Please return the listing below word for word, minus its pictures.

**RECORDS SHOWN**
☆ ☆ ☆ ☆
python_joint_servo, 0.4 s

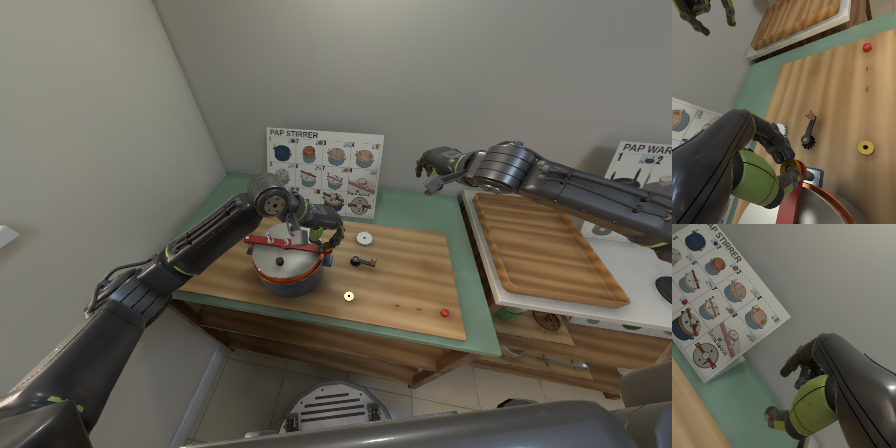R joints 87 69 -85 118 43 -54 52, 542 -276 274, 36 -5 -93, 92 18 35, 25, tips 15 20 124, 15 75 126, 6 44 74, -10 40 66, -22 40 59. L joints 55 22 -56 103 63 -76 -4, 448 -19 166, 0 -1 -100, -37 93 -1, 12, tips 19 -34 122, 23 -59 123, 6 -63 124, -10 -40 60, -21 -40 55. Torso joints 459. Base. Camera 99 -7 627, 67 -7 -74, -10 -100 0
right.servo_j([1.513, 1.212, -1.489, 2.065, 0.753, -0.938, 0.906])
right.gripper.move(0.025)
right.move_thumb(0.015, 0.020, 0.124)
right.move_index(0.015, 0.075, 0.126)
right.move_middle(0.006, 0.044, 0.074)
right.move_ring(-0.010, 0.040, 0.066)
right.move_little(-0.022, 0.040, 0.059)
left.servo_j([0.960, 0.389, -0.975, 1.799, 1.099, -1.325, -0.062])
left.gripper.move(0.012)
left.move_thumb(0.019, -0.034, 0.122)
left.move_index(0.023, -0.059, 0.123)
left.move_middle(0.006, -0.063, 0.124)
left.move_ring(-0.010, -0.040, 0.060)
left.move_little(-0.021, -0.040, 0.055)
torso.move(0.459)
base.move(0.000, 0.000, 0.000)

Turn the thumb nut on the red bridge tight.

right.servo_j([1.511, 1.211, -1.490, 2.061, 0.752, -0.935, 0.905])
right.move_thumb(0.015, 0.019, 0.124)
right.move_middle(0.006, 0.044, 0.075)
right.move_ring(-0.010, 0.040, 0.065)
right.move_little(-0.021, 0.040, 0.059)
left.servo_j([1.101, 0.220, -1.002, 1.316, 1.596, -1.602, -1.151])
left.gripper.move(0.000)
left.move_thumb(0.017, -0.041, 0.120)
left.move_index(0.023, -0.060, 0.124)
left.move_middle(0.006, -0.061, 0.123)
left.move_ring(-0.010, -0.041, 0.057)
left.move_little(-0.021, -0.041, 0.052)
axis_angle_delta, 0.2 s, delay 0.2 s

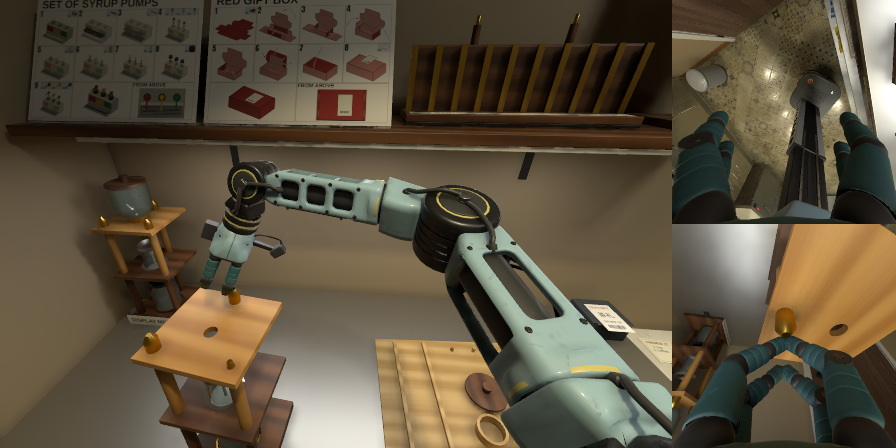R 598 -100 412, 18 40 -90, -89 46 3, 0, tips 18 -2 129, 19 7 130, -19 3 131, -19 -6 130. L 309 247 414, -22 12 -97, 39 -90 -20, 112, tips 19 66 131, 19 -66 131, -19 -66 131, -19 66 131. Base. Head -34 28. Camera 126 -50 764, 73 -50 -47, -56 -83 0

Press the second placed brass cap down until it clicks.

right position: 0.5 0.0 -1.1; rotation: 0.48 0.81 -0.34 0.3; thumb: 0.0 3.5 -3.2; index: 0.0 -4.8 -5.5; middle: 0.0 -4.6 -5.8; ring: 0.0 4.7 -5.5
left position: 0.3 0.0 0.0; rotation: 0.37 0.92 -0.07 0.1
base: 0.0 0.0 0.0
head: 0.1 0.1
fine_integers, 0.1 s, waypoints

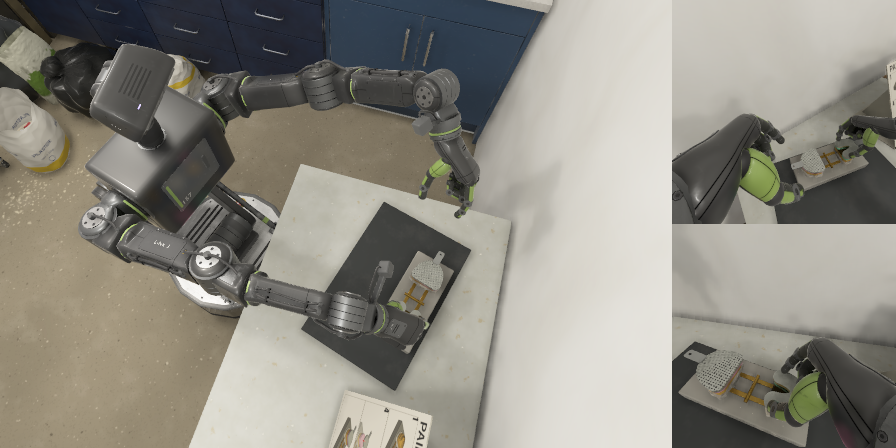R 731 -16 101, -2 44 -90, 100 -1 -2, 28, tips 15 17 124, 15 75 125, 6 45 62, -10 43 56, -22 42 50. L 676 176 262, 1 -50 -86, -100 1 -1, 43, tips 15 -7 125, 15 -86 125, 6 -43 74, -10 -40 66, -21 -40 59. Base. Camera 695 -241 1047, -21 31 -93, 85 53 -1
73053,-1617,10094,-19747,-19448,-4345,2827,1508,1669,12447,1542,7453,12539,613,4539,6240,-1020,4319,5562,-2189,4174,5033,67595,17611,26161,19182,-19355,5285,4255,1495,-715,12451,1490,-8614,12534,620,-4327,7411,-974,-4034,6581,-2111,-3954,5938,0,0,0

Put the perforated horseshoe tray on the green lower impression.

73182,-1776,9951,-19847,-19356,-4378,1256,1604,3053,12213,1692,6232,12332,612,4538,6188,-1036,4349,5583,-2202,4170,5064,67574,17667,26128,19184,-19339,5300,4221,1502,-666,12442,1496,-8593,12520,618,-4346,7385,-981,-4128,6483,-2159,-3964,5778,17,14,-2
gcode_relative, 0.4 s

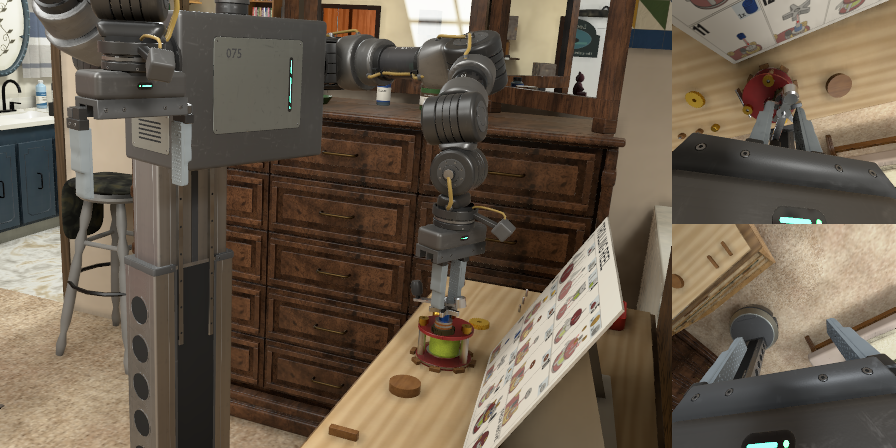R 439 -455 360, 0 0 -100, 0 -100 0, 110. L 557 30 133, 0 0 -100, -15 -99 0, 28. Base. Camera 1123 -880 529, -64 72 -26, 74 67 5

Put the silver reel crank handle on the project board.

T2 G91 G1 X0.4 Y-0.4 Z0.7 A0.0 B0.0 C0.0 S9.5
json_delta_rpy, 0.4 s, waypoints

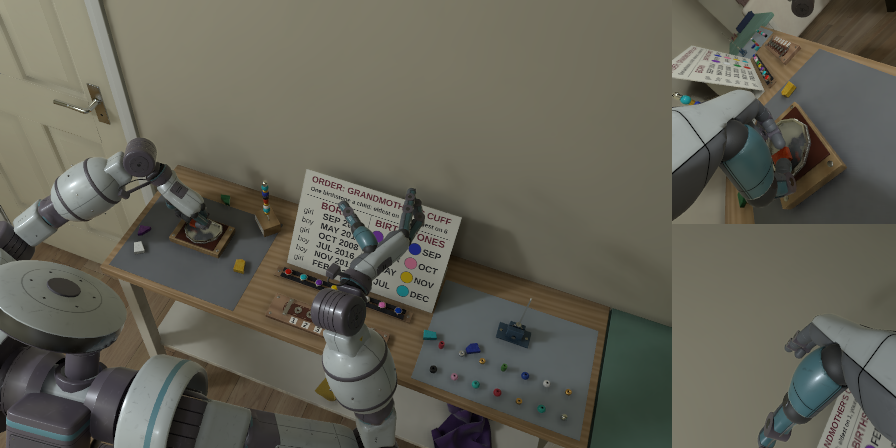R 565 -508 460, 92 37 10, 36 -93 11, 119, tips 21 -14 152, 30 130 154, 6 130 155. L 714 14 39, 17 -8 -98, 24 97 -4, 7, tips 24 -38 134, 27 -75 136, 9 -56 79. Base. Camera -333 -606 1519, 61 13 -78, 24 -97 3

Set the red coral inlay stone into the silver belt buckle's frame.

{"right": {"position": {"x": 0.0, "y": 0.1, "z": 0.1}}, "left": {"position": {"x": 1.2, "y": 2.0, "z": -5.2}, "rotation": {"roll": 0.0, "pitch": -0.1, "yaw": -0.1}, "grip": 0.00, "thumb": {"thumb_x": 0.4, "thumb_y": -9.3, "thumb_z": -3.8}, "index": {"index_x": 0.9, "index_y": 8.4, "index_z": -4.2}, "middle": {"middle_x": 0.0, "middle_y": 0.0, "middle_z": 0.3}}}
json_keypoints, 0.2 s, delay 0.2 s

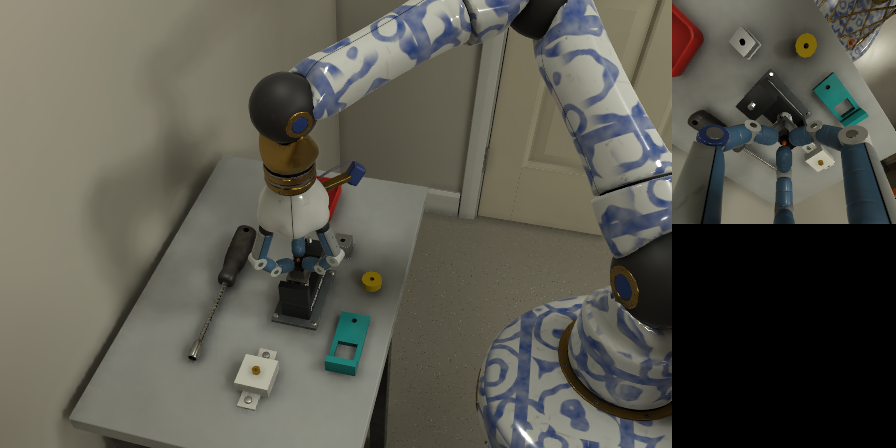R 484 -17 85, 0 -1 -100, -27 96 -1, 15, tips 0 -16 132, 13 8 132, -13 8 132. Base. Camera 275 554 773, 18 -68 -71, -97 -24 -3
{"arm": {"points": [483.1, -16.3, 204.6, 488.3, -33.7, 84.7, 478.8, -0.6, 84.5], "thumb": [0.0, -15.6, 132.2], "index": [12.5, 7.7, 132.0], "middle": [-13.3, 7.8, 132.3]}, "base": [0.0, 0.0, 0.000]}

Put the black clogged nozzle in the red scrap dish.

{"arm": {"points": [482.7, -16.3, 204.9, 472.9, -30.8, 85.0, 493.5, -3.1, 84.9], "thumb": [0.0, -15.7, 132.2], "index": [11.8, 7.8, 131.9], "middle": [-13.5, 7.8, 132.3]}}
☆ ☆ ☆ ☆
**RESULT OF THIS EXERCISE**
python_joint_servo, 0.4 s

R joints 87 69 -85 118 43 -54 52, 542 -276 274, 36 -5 -93, 92 18 35, 25, tips 15 20 124, 15 75 126, 6 44 74, -10 40 66, -22 40 59. L joints 55 22 -56 103 63 -76 -4, 448 -19 166, 0 -1 -100, -37 93 -1, 12, tips 19 -34 122, 23 -59 123, 6 -63 124, -10 -40 60, -21 -40 55. Torso joints 459. Base. Camera 99 -7 627, 67 -7 -74, -10 -100 0
right.servo_j([1.513, 1.212, -1.489, 2.065, 0.753, -0.938, 0.906])
right.gripper.move(0.025)
right.move_thumb(0.015, 0.020, 0.124)
right.move_index(0.015, 0.075, 0.126)
right.move_middle(0.006, 0.044, 0.074)
right.move_ring(-0.010, 0.040, 0.066)
right.move_little(-0.022, 0.040, 0.059)
left.servo_j([0.960, 0.389, -0.975, 1.799, 1.099, -1.325, -0.062])
left.gripper.move(0.012)
left.move_thumb(0.019, -0.034, 0.122)
left.move_index(0.023, -0.059, 0.123)
left.move_middle(0.006, -0.063, 0.124)
left.move_ring(-0.010, -0.040, 0.060)
left.move_little(-0.021, -0.040, 0.055)
torso.move(0.459)
base.move(0.000, 0.000, 0.000)

Turn the thumb nut on the red bridge tight.

right.servo_j([1.511, 1.211, -1.490, 2.061, 0.752, -0.935, 0.905])
right.move_thumb(0.015, 0.019, 0.124)
right.move_middle(0.006, 0.044, 0.075)
right.move_ring(-0.010, 0.040, 0.065)
right.move_little(-0.021, 0.040, 0.059)
left.servo_j([1.101, 0.220, -1.002, 1.316, 1.596, -1.602, -1.151])
left.gripper.move(0.000)
left.move_thumb(0.017, -0.041, 0.120)
left.move_index(0.023, -0.060, 0.124)
left.move_middle(0.006, -0.061, 0.123)
left.move_ring(-0.010, -0.041, 0.057)
left.move_little(-0.021, -0.041, 0.052)
axis_angle_delta, 0.2 s, delay 0.2 s

R 598 -100 412, 18 40 -90, -89 46 3, 0, tips 18 -2 129, 19 7 130, -19 3 131, -19 -6 130. L 309 247 414, -22 12 -97, 39 -90 -20, 112, tips 19 66 131, 19 -66 131, -19 -66 131, -19 66 131. Base. Head -34 28. Camera 126 -50 764, 73 -50 -47, -56 -83 0

Press the second placed brass cap down until it clicks.

right position: 0.5 0.0 -1.1; rotation: 0.48 0.81 -0.34 0.3; thumb: 0.0 3.5 -3.2; index: 0.0 -4.8 -5.5; middle: 0.0 -4.6 -5.8; ring: 0.0 4.7 -5.5
left position: 0.3 0.0 0.0; rotation: 0.37 0.92 -0.07 0.1
base: 0.0 0.0 0.0
head: 0.1 0.1
fine_integers, 0.1 s, waypoints

R 731 -16 101, -2 44 -90, 100 -1 -2, 28, tips 15 17 124, 15 75 125, 6 45 62, -10 43 56, -22 42 50. L 676 176 262, 1 -50 -86, -100 1 -1, 43, tips 15 -7 125, 15 -86 125, 6 -43 74, -10 -40 66, -21 -40 59. Base. Camera 695 -241 1047, -21 31 -93, 85 53 -1
73053,-1617,10094,-19747,-19448,-4345,2827,1508,1669,12447,1542,7453,12539,613,4539,6240,-1020,4319,5562,-2189,4174,5033,67595,17611,26161,19182,-19355,5285,4255,1495,-715,12451,1490,-8614,12534,620,-4327,7411,-974,-4034,6581,-2111,-3954,5938,0,0,0

Put the perforated horseshoe tray on the green lower impression.

73182,-1776,9951,-19847,-19356,-4378,1256,1604,3053,12213,1692,6232,12332,612,4538,6188,-1036,4349,5583,-2202,4170,5064,67574,17667,26128,19184,-19339,5300,4221,1502,-666,12442,1496,-8593,12520,618,-4346,7385,-981,-4128,6483,-2159,-3964,5778,17,14,-2
gcode_relative, 0.4 s

R 439 -455 360, 0 0 -100, 0 -100 0, 110. L 557 30 133, 0 0 -100, -15 -99 0, 28. Base. Camera 1123 -880 529, -64 72 -26, 74 67 5

Put the silver reel crank handle on the project board.

T2 G91 G1 X0.4 Y-0.4 Z0.7 A0.0 B0.0 C0.0 S9.5
json_delta_rpy, 0.4 s, waypoints

R 565 -508 460, 92 37 10, 36 -93 11, 119, tips 21 -14 152, 30 130 154, 6 130 155. L 714 14 39, 17 -8 -98, 24 97 -4, 7, tips 24 -38 134, 27 -75 136, 9 -56 79. Base. Camera -333 -606 1519, 61 13 -78, 24 -97 3

Set the red coral inlay stone into the silver belt buckle's frame.

{"right": {"position": {"x": 0.0, "y": 0.1, "z": 0.1}}, "left": {"position": {"x": 1.2, "y": 2.0, "z": -5.2}, "rotation": {"roll": 0.0, "pitch": -0.1, "yaw": -0.1}, "grip": 0.00, "thumb": {"thumb_x": 0.4, "thumb_y": -9.3, "thumb_z": -3.8}, "index": {"index_x": 0.9, "index_y": 8.4, "index_z": -4.2}, "middle": {"middle_x": 0.0, "middle_y": 0.0, "middle_z": 0.3}}}
json_keypoints, 0.2 s, delay 0.2 s

R 484 -17 85, 0 -1 -100, -27 96 -1, 15, tips 0 -16 132, 13 8 132, -13 8 132. Base. Camera 275 554 773, 18 -68 -71, -97 -24 -3
{"arm": {"points": [483.1, -16.3, 204.6, 488.3, -33.7, 84.7, 478.8, -0.6, 84.5], "thumb": [0.0, -15.6, 132.2], "index": [12.5, 7.7, 132.0], "middle": [-13.3, 7.8, 132.3]}, "base": [0.0, 0.0, 0.000]}

Put the black clogged nozzle in the red scrap dish.

{"arm": {"points": [482.7, -16.3, 204.9, 472.9, -30.8, 85.0, 493.5, -3.1, 84.9], "thumb": [0.0, -15.7, 132.2], "index": [11.8, 7.8, 131.9], "middle": [-13.5, 7.8, 132.3]}}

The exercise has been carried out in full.